OK. Bad. But then came the final straw:

  1. He’s in his apartment. The army sets up outside; they’ve gotten his name from the visitor’s list. They begin to set up a trap for him, surrounding the building so that an invisible man can’t get past them. It takes time to do this; maybe 20 minutes. And he just watches them do it!. Then, when the finally spring the trap, he tries to get out. Now I don’t care how “clever” he was to escape them: I didn’t care. If anyone just sits there watching people setting a trap for him until it’s too late to escape (nothing forces him to remain in his apartment during this time) he’s too stupid to care about.

Now there have been other books I’ve quit reading after losing interest, but that’s the only one I got too pissed at to go on.

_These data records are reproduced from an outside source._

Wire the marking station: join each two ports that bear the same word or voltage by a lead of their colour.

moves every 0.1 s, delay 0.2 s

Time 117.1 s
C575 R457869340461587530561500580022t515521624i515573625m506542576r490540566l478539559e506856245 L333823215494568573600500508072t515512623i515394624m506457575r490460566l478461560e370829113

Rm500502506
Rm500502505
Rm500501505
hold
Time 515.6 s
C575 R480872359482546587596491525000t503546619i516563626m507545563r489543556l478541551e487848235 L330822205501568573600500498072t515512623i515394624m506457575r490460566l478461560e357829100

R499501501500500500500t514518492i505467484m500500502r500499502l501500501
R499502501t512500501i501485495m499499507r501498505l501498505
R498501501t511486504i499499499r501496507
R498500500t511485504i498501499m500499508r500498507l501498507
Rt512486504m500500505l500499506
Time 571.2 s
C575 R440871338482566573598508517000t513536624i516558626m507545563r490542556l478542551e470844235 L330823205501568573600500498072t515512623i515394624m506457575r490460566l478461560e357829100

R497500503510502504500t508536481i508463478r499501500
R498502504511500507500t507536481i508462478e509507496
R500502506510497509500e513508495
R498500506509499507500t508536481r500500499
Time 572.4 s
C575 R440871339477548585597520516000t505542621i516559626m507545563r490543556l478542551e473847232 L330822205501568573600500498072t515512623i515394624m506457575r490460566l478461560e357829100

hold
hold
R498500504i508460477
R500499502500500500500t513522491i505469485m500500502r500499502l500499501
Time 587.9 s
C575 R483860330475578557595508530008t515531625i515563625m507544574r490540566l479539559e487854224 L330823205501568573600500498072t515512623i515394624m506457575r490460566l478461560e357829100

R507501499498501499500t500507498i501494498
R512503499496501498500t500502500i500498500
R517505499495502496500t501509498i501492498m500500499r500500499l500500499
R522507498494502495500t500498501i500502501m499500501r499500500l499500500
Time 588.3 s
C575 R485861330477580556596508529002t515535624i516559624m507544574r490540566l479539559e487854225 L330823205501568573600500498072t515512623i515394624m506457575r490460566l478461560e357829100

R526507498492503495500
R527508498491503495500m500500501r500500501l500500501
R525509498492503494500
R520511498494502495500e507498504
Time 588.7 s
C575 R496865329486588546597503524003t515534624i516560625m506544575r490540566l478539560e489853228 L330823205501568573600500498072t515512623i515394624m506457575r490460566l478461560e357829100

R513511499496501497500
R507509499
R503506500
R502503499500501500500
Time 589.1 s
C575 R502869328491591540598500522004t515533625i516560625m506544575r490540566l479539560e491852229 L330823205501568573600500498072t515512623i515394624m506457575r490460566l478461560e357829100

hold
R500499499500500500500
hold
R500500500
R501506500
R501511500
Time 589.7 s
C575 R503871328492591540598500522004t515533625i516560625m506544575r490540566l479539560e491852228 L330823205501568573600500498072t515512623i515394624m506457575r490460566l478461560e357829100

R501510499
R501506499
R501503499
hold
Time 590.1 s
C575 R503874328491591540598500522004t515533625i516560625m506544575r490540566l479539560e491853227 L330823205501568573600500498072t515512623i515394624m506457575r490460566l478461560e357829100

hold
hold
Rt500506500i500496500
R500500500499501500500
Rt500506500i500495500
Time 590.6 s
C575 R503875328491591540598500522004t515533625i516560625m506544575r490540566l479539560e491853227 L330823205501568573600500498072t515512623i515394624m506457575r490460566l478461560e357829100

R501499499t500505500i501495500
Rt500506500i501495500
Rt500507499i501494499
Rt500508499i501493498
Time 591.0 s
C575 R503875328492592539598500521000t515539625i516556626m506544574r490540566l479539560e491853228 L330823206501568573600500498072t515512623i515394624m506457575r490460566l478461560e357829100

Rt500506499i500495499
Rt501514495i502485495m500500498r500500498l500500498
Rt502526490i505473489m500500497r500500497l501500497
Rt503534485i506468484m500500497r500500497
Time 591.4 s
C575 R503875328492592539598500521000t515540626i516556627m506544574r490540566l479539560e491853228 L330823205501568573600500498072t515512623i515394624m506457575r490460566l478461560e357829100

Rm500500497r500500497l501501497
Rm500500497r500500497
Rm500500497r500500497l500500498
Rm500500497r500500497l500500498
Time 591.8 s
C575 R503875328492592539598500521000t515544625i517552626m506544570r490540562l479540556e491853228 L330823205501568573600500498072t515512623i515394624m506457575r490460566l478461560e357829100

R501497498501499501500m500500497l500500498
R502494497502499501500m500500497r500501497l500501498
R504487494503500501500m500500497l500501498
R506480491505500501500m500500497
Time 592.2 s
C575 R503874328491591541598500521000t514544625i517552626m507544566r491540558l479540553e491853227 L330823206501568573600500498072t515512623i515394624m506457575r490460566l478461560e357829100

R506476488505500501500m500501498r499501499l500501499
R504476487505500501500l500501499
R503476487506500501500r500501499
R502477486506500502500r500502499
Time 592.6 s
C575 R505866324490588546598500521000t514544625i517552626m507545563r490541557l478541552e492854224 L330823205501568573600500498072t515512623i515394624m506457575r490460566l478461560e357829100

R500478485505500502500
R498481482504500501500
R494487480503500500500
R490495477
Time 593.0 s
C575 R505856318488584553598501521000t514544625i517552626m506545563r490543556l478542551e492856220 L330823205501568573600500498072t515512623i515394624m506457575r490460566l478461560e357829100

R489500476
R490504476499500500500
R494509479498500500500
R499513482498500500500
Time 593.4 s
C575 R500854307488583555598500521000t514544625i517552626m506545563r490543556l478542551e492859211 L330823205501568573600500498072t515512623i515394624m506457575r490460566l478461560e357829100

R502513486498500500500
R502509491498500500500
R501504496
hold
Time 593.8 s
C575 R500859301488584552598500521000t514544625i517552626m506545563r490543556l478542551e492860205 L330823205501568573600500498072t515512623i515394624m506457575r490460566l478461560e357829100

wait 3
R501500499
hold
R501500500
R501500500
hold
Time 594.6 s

I just finished The French Lieutenant’s Woman, and really wish I hadn’t. I wanted to strangle the author throughout for egregiously inserting himself into the text – at one point I shook the book and said, “Shut up shut up SHUT UP!” at another 9 paragraphs of his blathering on about how this is a novel and how he needed to decide what to do with his characters.

Seriously. How anyone can stand that book is beyond me. And it got great reviews! Gah!

On finishing 1984 I threw it across the room.

Not because I hated it but because I was soo fucking angry that they broke the poor bastard. Was the first book to anger me so much.

Whichever one of Douglas Adams’ books ends with the world exploding and everyone dead (the 4th? The 5th?). Arthur Dent dented my wall, he did.

The Faded Sun - by around page 10, you were supposed to know- entirely by context- some score or more words in an alien language- and there was no fucking damn glossary.